I see different symptoms now than what you show. In any case, I think you would be better off handling the acme-challenge in your HTTP server block.

I am getting 401 Unauth replies to test acme-challenges because of the security check you have in your HTTPS server block.

Your HTTP server block could be like this:

server {
    listen          80 default_server;
    server_name     _;

    location /.well-known/acme-challenge/ {
        root /var/www/certbot; 
    }
    location / {
        return 301 https://$host$request_uri;
    }
}

Let us know what happens after trying this. You should no longer get redirected to HTTPS for these challenges.

And, if a "Connection refused" continues that points to a much different problem. I couldn't reproduce this so maybe it's been resolved by you already.

i changed the nginx.conf and it worked. thank you.

also - when i restart the certbot conainer i see he constatly trying to get the challage until he erroring
"Error creating new order :: too many failed authorizations recently:"

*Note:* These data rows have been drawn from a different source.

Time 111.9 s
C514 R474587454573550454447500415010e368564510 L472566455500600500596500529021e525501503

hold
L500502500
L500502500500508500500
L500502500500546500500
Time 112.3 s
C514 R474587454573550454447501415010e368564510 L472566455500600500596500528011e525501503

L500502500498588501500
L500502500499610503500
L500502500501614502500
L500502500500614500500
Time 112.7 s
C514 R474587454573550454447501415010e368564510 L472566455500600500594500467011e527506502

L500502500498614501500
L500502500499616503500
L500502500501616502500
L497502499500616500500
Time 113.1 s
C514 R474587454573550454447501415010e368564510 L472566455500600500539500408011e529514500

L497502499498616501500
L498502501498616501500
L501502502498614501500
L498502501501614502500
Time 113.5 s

why is that? wouldn't it block me in the future?

Sounds like two problems. One is that you should save the certs in persistent storage. You should not have to get certs each time the container starts.

And, two, looks like your method for getting a cert isn't working again but for a different reason. There must have been errors before you got the "too many failed authorizations". What were the previous errors? They should be visible in the /var/log/letsencrypt folder unless you don't have that in persistent storage either.

this is my docker compose certbot block. it does mount the certificate to a persistent local folder on the host. and i also i i use "--renew-by-default which should only renew my certificate 30 days before expiring, but i dont think the process awar to the state of my already issued certificate ,

No, that actually forces renewal early and should be removed. That can easily cause you to become rate limited.

This topic was automatically closed 30 days after the last reply. New replies are no longer allowed.